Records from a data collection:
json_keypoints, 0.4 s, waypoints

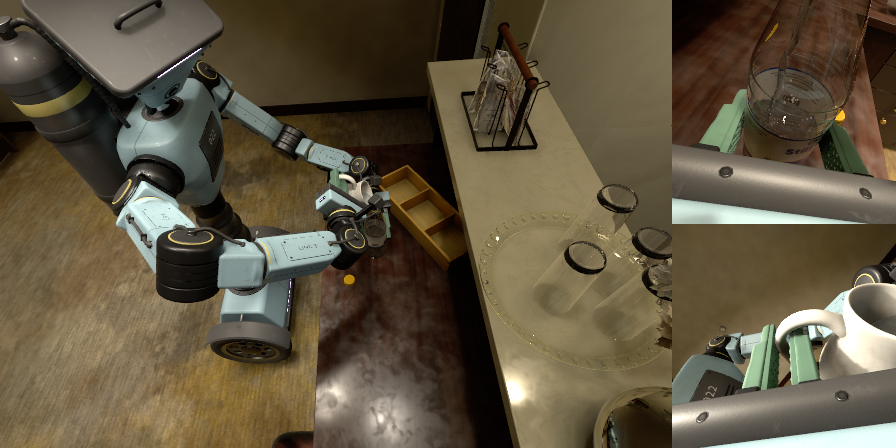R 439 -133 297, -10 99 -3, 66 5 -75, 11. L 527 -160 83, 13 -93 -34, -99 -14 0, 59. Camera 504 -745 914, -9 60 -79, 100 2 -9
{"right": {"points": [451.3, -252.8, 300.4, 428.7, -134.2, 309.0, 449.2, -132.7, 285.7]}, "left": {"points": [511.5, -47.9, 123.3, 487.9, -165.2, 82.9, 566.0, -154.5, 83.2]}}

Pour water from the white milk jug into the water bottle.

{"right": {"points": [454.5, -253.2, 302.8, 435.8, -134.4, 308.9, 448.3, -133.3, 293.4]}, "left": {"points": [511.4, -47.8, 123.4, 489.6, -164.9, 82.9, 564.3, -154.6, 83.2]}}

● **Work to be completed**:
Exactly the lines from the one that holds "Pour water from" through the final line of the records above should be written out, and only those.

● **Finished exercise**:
Pour water from the white milk jug into the water bottle.

{"right": {"points": [454.5, -253.2, 302.8, 435.8, -134.4, 308.9, 448.3, -133.3, 293.4]}, "left": {"points": [511.4, -47.8, 123.4, 489.6, -164.9, 82.9, 564.3, -154.6, 83.2]}}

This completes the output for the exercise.